Richard Inglewood, Chairman stated, 'Commercially, the year was significant for
the successful integration of the previous year's two substantial acquisitions
in the important areas of animal feed and flour and for the establishment by
Agriculture, which remains much the largest of the Group's three Divisions, of
three joint ventures - in Wales, Germany and England.'
With regard to prospects, Lord Inglewood added 'Market conditions for
Agriculture are not getting any easier with the low farm gate milk price and
again long delays expected in the settlement by DEFRA of the Single Farm Payment
with respect to the previous harvest year. The massive increase in wheat prices,
combined with high-energy costs, will make it a tough year for Food. Engineering
made good progress this year in improving its underlying result, but this is
unlikely to be repeated in the current year. Given these trading environments,
to achieve a ninth successive annual increase in adjusted profit before tax will
be challenging, despite the greater strength of the business and Carr's track
record in successfully combating adverse conditions.'
Lunchtime Presentation:
Today, Monday 13 November, from 13:00 to 14.00, Carr's will be presenting to
brokers' analysts and private client brokers over a sandwich lunch, at the
offices of Bankside Consultants,
1 Frederick's Place, London EC2R 8AE. Those wishing to attend are asked to
notify Bankside Consultants.
Enquiries:
Carr's Milling Industries plc 01228-554 600
Chris Holmes (Chief Executive Officer)
Ron Wood (Finance Director)
Bankside Consultants Limited
Charles Ponsonby 020-7367 8851
charles.ponsonby@bankside.com
Ian Payne 020-7367 8853
ian.payne@bankside.com
CHAIRMAN'S STATEMENT
It gives me great satisfaction to report to Shareholders that Carr's has once
again raised to record levels both adjusted pre-tax profit, with a 9.2% increase
to £7.3 million, and adjusted earnings per share, with a 17.3% increase to
59.7p. Both represent an eighth successive annual increase. Commercially, the
year was significant for the successful integration of the previous year's two
substantial acquisitions in the important areas of animal feed and flour and for
the establishment by Agriculture, which remains much the largest of the Group's
three Divisions, of three joint ventures - in Wales, Germany and England.
FINANCIAL REVIEW
The annual figures have, for the first time, been prepared under International
Financial Reporting Standards ('IFRS') and those for 2005 have been restated on
a comparable basis.
Revenue in the 52 weeks to 2 September 2006 rose 26.3% to £242.6 million (53
weeks to 3 September 2005: £192.1 million), partially due to the inclusion for
the full year of the Pye animal feed business acquired by an associate in July
2005 and of the Meneba flour business acquired in November 2004. Profit before
tax was £6.3 million (2005 : £10.4 million).

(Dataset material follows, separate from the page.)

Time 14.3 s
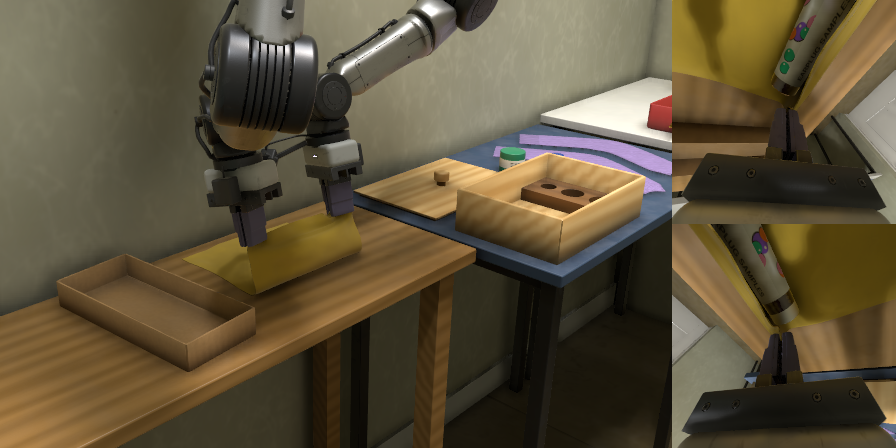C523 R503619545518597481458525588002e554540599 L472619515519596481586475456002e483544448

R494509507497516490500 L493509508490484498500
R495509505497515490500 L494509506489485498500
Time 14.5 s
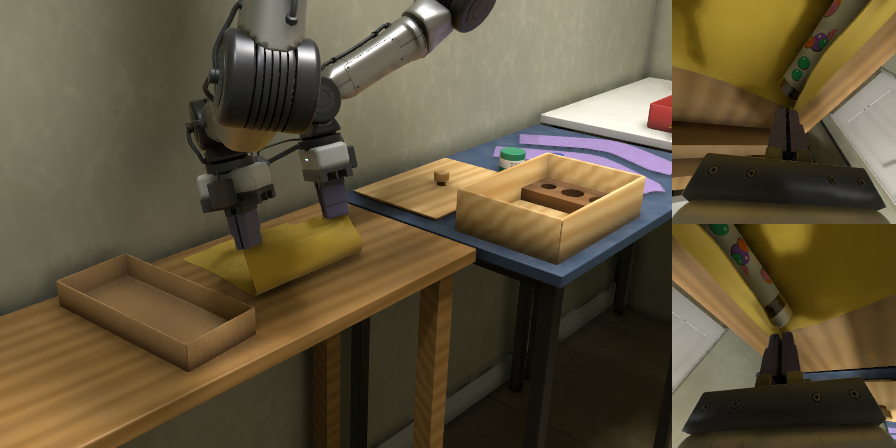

Profit before tax excluding non-recurring items (principally the £4.1 million
gain on disposal of the Bendall's engineering factory in the previous year) and
amortisation of intangibles increased by 9.2% to £7.3 million (2005: £6.7
million). Adjusted basic earnings per share, on a similar basis, rose 17.3% to
59.7p (2005: 50.9p).
Operating cash flow in the year was strong. Cash generated from operations of
£11.1 million compared with £6.7 million in the previous year. Net debt reduced
to £13.9 million (2005: £14.9 million), representing gearing of 68.3% (2005:
73.9%). More importantly, the net interest charge of £1.0 million (2005: £1.2
million) was covered 7.9 times (2005: 6.7 times) by adjusted Group operating
profit.
DIVIDENDS
Reflecting the Group's progressive dividend policy, its good performance and the
strength of its business, the Board is proposing an increase in the final
dividend of 13.6% to 12.5p per share.
Along with the interim dividend of 5.5p per share, paid in May 2006 (2005:
5.0p), this makes a total dividend for the year of 18.0p per share, an increase
of 12.5 % on last year's 16.0p.
The final dividend, if approved by Shareholders, will be paid on 19 January 2007
to Shareholders on the register at the close of business on 15 December 2006.
Shares will trade ex-dividend on 13 December 2006.

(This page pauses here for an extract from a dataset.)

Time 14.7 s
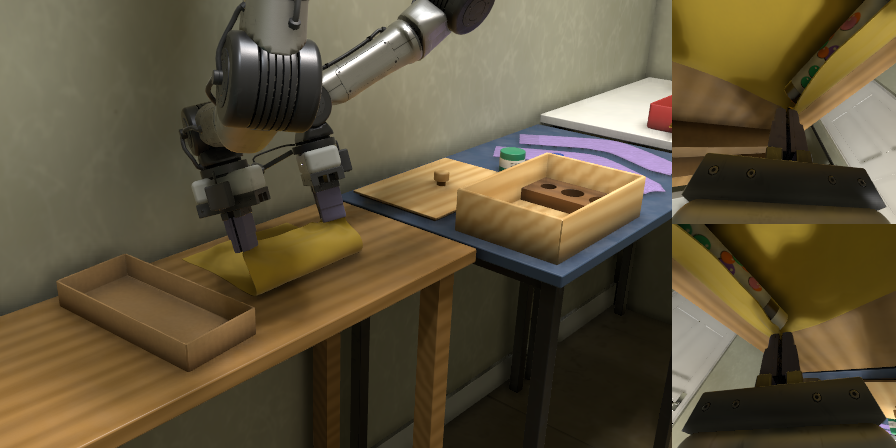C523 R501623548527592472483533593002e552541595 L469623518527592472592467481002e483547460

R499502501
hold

Dividends per share are covered 3.3 times (2005: 3.1 times) by adjusted earnings
per share.
BOARD
In September 2005 and as reported in last year's Preliminary Announcement,
Alastair Wannop, a significant member of the Cumbrian farming community, was
appointed a non-executive Director, bringing non-executive Directors to three
and independent non-executive Directors to two, and I succeeded David Newton as
Chairman.
As in previous years, the Board reviewed best practice Corporate Governance
policies and procedures and made changes where appropriate to ensure that the
Group remains compliant, to the extent appropriate to the size of the Group,
with the Combined Code.
AGRICULTURE
The Group's Agriculture business comprises, in the UK (primarily in the North
West of England and South West of Scotland), four related activities - animal
feed manufacture, fertiliser blending, agricultural retailing and oil
distribution - and, in the USA and Germany, animal feed manufacture.

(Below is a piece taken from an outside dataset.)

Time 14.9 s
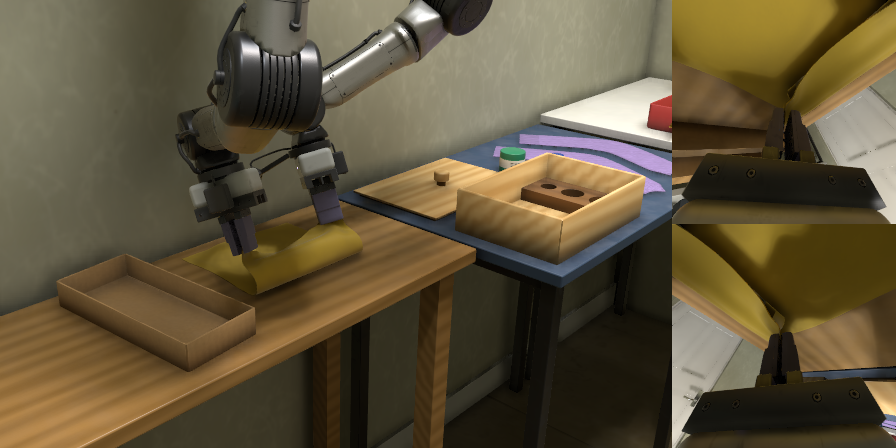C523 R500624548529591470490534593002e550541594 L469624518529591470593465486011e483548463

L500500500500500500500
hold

Operating profit of £5.0 million (2005: £5.9 million) was achieved on a revenue
of £174.5 million (2005: £132.7 million). This represents a modest, and much
reduced, operating margin of 2.8% (2005: 4.4%), mainly reflecting market
conditions and actions taken to improve for the future the Group's marketplace
for compound and blended animal feed.
United Kingdom
Agriculture's UK market place was even more challenging than last year. In
general, this reflected delays and uncertainty in farmers' receiving the initial
Single Farm Payment (indeed, some payments are still outstanding in respect of
the 2005 harvest year), the low farm gate milk price and higher energy costs.
Further problems specifically affecting the manufacture of compound ruminant
animal feed included the mild winter weather (enabling animals to feed outside)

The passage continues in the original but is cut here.